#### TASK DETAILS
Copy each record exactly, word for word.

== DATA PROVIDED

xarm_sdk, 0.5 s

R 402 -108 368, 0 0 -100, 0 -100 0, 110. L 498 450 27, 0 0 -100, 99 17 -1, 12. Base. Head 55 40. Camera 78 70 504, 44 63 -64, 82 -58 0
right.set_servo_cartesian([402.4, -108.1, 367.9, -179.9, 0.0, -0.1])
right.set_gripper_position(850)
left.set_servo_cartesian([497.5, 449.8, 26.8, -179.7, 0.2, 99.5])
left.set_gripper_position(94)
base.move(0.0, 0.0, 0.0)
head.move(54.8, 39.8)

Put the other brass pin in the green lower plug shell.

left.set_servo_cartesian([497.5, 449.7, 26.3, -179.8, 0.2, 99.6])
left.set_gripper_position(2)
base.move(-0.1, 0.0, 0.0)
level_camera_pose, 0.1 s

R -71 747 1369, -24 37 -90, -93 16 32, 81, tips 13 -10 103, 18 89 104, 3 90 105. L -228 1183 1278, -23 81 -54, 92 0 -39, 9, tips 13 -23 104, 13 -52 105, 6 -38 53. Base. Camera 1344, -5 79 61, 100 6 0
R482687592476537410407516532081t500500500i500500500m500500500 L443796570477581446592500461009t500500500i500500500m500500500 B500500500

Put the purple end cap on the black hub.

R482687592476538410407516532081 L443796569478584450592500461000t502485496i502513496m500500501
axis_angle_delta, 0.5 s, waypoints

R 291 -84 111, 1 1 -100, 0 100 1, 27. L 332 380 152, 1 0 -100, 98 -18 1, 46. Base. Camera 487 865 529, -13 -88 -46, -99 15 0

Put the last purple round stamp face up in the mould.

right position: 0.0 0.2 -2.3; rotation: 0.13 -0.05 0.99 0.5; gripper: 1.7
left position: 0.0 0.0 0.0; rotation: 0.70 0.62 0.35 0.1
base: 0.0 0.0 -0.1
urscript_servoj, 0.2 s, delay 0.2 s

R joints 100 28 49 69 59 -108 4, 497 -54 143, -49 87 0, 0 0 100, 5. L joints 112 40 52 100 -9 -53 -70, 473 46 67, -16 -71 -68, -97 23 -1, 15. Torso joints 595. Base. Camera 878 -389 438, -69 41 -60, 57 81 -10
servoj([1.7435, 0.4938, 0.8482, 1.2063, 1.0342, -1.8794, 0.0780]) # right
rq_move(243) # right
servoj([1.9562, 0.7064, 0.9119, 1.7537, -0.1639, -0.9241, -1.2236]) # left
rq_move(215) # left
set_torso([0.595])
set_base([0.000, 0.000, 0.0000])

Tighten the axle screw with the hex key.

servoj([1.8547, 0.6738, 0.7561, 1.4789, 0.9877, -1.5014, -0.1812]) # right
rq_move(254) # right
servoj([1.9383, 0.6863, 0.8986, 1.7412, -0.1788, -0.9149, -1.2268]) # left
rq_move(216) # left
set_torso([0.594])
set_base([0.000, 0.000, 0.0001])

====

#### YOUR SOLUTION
xarm_sdk, 0.5 s

R 402 -108 368, 0 0 -100, 0 -100 0, 110. L 498 450 27, 0 0 -100, 99 17 -1, 12. Base. Head 55 40. Camera 78 70 504, 44 63 -64, 82 -58 0
right.set_servo_cartesian([402.4, -108.1, 367.9, -179.9, 0.0, -0.1])
right.set_gripper_position(850)
left.set_servo_cartesian([497.5, 449.8, 26.8, -179.7, 0.2, 99.5])
left.set_gripper_position(94)
base.move(0.0, 0.0, 0.0)
head.move(54.8, 39.8)

Put the other brass pin in the green lower plug shell.

left.set_servo_cartesian([497.5, 449.7, 26.3, -179.8, 0.2, 99.6])
left.set_gripper_position(2)
base.move(-0.1, 0.0, 0.0)
level_camera_pose, 0.1 s

R -71 747 1369, -24 37 -90, -93 16 32, 81, tips 13 -10 103, 18 89 104, 3 90 105. L -228 1183 1278, -23 81 -54, 92 0 -39, 9, tips 13 -23 104, 13 -52 105, 6 -38 53. Base. Camera 1344, -5 79 61, 100 6 0
R482687592476537410407516532081t500500500i500500500m500500500 L443796570477581446592500461009t500500500i500500500m500500500 B500500500

Put the purple end cap on the black hub.

R482687592476538410407516532081 L443796569478584450592500461000t502485496i502513496m500500501
axis_angle_delta, 0.5 s, waypoints

R 291 -84 111, 1 1 -100, 0 100 1, 27. L 332 380 152, 1 0 -100, 98 -18 1, 46. Base. Camera 487 865 529, -13 -88 -46, -99 15 0

Put the last purple round stamp face up in the mould.

right position: 0.0 0.2 -2.3; rotation: 0.13 -0.05 0.99 0.5; gripper: 1.7
left position: 0.0 0.0 0.0; rotation: 0.70 0.62 0.35 0.1
base: 0.0 0.0 -0.1
urscript_servoj, 0.2 s, delay 0.2 s

R joints 100 28 49 69 59 -108 4, 497 -54 143, -49 87 0, 0 0 100, 5. L joints 112 40 52 100 -9 -53 -70, 473 46 67, -16 -71 -68, -97 23 -1, 15. Torso joints 595. Base. Camera 878 -389 438, -69 41 -60, 57 81 -10
servoj([1.7435, 0.4938, 0.8482, 1.2063, 1.0342, -1.8794, 0.0780]) # right
rq_move(243) # right
servoj([1.9562, 0.7064, 0.9119, 1.7537, -0.1639, -0.9241, -1.2236]) # left
rq_move(215) # left
set_torso([0.595])
set_base([0.000, 0.000, 0.0000])

Tighten the axle screw with the hex key.

servoj([1.8547, 0.6738, 0.7561, 1.4789, 0.9877, -1.5014, -0.1812]) # right
rq_move(254) # right
servoj([1.9383, 0.6863, 0.8986, 1.7412, -0.1788, -0.9149, -1.2268]) # left
rq_move(216) # left
set_torso([0.594])
set_base([0.000, 0.000, 0.0001])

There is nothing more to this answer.